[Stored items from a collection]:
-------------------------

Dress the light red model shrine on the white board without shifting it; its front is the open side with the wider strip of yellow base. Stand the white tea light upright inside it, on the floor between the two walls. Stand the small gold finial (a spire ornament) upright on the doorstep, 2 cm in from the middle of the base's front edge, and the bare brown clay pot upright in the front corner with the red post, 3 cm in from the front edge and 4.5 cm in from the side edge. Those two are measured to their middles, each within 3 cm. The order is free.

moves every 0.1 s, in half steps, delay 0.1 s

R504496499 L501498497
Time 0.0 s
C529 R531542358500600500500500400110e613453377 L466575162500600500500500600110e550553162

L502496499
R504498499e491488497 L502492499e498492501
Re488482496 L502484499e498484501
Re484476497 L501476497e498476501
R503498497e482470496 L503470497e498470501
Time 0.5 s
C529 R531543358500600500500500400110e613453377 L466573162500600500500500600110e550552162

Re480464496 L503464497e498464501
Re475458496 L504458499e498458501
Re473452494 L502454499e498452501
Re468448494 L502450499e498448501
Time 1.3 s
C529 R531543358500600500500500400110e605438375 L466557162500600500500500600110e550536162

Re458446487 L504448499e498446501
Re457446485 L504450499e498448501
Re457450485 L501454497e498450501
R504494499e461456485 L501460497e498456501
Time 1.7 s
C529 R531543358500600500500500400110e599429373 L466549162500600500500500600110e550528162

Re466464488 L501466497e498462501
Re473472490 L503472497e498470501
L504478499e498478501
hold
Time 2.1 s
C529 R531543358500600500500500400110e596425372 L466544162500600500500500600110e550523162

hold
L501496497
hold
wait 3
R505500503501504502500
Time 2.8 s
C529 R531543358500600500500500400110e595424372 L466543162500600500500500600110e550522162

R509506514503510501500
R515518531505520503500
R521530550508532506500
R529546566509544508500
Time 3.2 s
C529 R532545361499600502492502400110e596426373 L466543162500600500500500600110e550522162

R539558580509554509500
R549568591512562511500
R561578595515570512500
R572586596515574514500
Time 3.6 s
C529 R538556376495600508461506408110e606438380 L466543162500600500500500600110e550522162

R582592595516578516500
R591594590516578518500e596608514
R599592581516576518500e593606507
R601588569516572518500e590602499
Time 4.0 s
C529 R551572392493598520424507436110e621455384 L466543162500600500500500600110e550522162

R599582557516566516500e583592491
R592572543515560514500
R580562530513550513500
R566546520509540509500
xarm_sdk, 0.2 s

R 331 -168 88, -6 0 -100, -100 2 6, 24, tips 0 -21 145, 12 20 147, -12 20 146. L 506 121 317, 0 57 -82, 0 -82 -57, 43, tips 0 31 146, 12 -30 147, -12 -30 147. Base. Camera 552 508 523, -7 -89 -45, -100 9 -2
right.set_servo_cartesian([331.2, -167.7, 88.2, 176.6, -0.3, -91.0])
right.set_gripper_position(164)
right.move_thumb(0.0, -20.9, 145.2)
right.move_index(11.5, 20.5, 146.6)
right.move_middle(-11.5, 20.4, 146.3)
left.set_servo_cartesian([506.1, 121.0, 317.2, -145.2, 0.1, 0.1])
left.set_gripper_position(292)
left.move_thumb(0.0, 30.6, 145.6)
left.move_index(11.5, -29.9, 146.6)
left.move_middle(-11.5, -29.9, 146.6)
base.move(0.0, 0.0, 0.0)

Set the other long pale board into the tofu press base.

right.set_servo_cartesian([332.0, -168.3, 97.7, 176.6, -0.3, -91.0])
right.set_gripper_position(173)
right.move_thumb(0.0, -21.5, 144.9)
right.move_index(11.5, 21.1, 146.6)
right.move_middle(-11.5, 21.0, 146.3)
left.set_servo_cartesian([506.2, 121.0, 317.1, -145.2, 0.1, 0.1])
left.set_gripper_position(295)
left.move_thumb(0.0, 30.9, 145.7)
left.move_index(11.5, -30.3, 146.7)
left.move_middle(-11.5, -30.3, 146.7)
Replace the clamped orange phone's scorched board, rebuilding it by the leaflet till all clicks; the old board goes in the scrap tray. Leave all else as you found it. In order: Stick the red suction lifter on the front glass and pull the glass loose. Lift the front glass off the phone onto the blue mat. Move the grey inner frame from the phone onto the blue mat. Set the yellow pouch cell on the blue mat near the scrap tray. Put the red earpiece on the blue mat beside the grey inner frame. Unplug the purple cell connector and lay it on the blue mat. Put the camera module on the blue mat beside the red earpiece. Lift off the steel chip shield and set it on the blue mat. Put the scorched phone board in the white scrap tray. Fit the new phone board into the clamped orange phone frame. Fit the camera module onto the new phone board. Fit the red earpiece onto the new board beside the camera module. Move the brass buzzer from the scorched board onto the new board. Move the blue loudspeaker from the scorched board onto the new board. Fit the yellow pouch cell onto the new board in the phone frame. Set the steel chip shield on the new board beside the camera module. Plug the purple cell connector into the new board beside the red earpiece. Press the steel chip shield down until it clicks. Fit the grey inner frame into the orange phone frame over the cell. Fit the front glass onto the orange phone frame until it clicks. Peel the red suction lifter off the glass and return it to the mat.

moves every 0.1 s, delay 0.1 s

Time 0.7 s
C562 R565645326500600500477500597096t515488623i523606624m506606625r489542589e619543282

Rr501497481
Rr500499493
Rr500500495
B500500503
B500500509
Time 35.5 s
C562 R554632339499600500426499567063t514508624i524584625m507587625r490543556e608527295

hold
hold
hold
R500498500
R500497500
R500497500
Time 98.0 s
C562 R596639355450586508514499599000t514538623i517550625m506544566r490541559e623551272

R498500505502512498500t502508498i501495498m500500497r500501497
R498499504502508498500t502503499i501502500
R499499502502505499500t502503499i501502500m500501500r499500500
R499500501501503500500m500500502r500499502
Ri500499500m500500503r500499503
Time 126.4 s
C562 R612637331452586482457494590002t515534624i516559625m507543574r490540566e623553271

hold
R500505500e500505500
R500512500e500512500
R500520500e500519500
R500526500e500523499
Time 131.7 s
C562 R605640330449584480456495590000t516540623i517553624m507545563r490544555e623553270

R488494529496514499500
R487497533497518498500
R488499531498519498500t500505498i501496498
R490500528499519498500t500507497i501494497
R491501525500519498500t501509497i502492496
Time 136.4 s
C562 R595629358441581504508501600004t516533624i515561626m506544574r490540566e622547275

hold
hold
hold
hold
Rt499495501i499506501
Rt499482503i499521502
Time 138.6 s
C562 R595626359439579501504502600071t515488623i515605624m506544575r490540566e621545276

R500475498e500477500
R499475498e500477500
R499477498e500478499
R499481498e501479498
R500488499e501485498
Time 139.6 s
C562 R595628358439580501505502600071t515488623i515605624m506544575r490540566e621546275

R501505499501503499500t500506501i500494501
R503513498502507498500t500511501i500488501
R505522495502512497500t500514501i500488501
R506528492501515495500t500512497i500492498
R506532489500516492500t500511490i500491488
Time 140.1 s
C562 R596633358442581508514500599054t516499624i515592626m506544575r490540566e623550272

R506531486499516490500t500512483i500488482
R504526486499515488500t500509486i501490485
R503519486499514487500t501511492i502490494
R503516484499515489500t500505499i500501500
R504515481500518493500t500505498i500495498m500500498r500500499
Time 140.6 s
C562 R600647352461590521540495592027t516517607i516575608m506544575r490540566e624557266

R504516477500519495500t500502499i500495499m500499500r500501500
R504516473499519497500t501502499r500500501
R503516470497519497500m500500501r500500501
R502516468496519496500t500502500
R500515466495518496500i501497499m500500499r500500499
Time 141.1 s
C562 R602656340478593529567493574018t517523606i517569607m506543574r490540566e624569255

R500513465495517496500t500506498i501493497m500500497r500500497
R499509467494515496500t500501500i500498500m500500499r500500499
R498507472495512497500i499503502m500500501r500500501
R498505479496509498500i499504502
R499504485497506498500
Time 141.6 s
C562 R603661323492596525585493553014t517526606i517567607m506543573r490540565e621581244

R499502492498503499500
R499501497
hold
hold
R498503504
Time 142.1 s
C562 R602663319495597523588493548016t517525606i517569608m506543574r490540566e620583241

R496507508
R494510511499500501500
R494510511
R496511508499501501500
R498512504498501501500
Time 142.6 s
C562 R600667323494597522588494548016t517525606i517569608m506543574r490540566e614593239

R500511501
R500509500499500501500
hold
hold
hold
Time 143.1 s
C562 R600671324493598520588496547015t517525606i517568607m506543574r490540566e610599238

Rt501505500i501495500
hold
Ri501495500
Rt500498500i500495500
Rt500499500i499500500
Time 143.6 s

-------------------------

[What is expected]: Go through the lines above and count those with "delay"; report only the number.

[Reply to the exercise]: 2